Thursday, February 26, 2009

get unsaved before you can get saved.

The necessary requirement to get ‘unsaved’ before getting ‘saved.’

by Geoffrey R. Kirkland

The prevailing notion today that “man is basically ‘good’” has infected all of us—none excluded. This thought is, at its core, nothing new. Pelagius, the British monk who lived in 350 AD, believed this same reasoning. He thought that humans were born ‘good’—that is, with the same human nature and human perfection that Adam had when he was born (pre-fall, of course). Then, it isn’t until that person chooses to sin that he/she becomes a sinner. But this demands that we ask: “Is there anyone who is fundamentally good?” If so, then a person can initiate relationship with God and can have a part to play in his/her salvation. If not, however, then God is the one who must save us and come to us and initiate all reconciliation with us because we are ‘dead in sin’ (Rom 5:12).

Last night, I preached at our Mid-Week service on Psalm 14. If there is one Scripture in the Bible that absolutely, undeniably, and clearly proves the total (or radical) depravity of all mankind, this is it. When God says something once, we listen up! When God says something twice, it demands out utmost and keenest attention. But when God says something three times, “Read, Mark, Learn, and Inwardly Digest it” (Book of Common Prayer). And this is the case with Psalm1 4. Not only is it repeated almost verbatim in Psalm 53, but Paul quotes the text in his argumentation in Romans 3:10-20. God makes overwhelmingly clear that He wants us to know that we are sinners—period.

I found as I studied the psalm 2 main points: first, the depravity of mankind (vv.1-6) and second, the deliverance from Yahweh (v.7). The psalm takes everyone down to rock bottom in humiliation, sin, dead‘ness’, wickedness, depravity, and helplessness before he gives gospel light at the end of the psalm. And this is the way it ought to be with our preaching. As a footnote here, we as preachers ought not to tear people down with the guilt of sin without offering them the matchless and overabundant grace and forgiveness offered in the cleansing blood of Jesus Christ! And this is precisely what David does—he offers salvation and deliverance and prays for it to come after blasting all humanity with depravity.

My subpoints last night under the depravity of mankind (vv.1-6) were as follows:

--The inability of doing anything good (1)

--The inability of seeking after God (2)

--The inability of pleasing God (3)

Then in verses 4-6, David elucidates the futility of depravity in saying that they (the wicked) never learn (v.4), they never rest (v.5), and they never win (v.6). Verse 7 concludes with a prayerful plea that God would bring the salvation and deliverance of Israel to all the depraved (vv.1-6). And, when this comes, rejoicing and gladness must follow. Does it in your life?

Consider this quote from a commentator who helps summarize, I believe, the truths contained in this psalm:

We deceive ourselves into thinking that man, on his own, really does seek God. Don’t all the religion and rituals and practices from the beginning of time demonstrate that man does indeed seek God? Not at all. If man initiates the search then he doesn’t seek the true God, the God of the Bible. Instead he seeks an idol that he makes himself” (David Guzik).

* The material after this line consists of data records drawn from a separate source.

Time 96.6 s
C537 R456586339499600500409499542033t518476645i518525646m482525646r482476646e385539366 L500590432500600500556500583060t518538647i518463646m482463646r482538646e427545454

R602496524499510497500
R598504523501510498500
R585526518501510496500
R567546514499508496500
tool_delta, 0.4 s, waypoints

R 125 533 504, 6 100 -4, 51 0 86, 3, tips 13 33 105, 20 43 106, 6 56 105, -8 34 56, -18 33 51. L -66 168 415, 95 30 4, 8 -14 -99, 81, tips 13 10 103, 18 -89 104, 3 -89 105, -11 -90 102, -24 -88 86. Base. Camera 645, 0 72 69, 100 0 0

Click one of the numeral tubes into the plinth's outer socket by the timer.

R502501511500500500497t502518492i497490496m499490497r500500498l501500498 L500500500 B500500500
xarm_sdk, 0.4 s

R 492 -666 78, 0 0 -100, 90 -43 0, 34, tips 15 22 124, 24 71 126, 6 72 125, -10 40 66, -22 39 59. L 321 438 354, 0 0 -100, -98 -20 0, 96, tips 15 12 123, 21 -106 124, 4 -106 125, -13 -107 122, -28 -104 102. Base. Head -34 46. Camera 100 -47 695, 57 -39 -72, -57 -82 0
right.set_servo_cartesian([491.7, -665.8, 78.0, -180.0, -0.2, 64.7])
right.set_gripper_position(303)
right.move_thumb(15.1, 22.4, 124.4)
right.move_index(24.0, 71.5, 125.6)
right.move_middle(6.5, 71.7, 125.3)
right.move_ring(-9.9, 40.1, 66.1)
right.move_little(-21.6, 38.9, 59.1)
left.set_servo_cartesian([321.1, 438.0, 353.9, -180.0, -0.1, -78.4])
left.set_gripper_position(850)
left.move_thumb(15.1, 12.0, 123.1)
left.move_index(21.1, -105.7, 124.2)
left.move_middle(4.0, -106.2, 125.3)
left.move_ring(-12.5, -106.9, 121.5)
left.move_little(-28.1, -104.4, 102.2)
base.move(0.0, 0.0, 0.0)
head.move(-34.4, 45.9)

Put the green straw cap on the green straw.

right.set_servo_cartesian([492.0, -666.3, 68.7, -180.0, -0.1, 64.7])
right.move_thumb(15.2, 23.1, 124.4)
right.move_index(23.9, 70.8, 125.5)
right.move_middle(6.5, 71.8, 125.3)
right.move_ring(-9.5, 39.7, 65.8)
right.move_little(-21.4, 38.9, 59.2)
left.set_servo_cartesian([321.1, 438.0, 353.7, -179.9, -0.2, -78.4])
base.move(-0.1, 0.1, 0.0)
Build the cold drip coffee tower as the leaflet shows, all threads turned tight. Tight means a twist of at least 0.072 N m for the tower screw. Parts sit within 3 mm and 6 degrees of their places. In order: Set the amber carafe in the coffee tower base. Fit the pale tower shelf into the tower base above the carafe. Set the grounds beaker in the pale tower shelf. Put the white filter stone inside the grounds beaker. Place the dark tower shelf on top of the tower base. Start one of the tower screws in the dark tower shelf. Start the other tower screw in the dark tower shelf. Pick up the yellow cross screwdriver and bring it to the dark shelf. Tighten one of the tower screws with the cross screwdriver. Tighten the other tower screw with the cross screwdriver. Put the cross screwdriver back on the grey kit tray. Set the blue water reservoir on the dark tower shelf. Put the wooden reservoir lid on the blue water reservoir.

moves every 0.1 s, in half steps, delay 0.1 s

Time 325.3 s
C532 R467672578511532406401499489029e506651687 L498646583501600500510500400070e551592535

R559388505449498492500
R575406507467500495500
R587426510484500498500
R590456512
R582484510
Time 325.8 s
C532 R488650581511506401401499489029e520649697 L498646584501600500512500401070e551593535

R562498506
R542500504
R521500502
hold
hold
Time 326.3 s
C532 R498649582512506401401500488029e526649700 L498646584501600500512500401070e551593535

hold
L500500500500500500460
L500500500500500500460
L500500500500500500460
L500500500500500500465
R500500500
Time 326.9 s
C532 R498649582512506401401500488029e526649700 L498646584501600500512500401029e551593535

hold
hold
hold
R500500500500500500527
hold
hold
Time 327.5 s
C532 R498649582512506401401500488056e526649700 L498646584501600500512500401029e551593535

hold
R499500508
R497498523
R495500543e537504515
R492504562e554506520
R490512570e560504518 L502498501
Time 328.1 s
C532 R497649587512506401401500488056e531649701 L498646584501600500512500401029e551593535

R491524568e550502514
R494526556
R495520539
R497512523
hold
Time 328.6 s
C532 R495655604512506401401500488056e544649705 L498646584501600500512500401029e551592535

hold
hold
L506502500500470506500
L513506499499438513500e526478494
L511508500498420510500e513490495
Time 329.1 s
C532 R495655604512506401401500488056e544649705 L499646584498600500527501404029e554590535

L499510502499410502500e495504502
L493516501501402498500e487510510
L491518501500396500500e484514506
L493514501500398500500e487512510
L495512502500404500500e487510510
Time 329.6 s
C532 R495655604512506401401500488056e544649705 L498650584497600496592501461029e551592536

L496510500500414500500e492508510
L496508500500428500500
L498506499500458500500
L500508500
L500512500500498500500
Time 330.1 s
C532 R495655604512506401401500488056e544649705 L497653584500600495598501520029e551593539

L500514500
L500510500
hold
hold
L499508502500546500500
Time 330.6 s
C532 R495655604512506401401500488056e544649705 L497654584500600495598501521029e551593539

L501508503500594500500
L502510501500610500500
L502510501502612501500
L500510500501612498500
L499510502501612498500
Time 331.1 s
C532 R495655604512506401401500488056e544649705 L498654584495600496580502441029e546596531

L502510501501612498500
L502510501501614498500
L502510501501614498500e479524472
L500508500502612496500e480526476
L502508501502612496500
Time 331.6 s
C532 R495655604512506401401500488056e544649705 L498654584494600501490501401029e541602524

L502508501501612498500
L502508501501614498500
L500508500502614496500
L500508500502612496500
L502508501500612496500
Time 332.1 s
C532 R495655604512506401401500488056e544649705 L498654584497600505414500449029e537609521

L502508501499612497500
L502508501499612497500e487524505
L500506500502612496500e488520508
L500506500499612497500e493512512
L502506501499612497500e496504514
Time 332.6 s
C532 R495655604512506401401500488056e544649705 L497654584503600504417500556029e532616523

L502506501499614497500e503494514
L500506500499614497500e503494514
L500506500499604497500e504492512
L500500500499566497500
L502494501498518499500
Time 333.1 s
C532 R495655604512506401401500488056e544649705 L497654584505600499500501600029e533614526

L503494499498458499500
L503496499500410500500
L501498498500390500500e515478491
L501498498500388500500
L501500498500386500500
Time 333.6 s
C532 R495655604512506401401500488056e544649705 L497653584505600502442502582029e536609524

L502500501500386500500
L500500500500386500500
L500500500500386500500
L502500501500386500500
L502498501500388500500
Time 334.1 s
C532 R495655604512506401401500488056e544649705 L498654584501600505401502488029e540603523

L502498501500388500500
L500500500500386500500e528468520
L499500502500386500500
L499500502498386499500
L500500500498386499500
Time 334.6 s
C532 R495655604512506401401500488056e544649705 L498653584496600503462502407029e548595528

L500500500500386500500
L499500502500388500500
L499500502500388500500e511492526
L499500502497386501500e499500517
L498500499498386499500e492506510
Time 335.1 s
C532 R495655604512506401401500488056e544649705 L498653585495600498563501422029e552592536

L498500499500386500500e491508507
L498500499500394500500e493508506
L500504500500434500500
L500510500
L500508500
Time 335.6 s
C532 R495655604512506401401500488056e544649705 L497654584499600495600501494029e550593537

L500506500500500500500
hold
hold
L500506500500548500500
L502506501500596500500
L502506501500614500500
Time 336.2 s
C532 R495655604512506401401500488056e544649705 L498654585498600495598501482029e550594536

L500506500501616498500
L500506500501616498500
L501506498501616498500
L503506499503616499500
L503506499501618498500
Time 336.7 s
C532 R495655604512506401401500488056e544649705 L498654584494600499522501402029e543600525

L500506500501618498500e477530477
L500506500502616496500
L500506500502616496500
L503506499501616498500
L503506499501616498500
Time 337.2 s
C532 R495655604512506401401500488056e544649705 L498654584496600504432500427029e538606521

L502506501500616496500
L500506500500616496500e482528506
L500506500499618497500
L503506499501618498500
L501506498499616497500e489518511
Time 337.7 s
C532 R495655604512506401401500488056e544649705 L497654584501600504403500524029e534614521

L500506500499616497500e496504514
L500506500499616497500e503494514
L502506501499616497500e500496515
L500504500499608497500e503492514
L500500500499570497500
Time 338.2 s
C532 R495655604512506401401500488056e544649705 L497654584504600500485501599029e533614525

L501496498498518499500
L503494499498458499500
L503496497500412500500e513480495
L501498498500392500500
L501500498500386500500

In conclusion, re-read and consider how Paul wrote it in the NT:

Ephesians 2:1-9 And you were dead in your trespasses and sins, 2 in which you formerly walked according to the course of this world, according to the prince of the power of the air, of the spirit that is now working in the sons of disobedience. 3 Among them we too all formerly lived in the lusts of our flesh, indulging the desires of the flesh and of the mind, and were by nature children of wrath, even as the rest. 4 But God, being rich in mercy, because of His great love with which He loved us, 5 even when we were dead in our transgressions, made us alive together with Christ (by grace you have been saved), 6 and raised us up with Him, and seated us with Him in the heavenly places in Christ Jesus, 7 so that in the ages to come He might show the surpassing riches of His grace in kindness toward us in Christ Jesus. 8 For by grace you have been saved through faith; and that not of yourselves, it is the gift of God; 9 not as a result of works, so that no one may boast.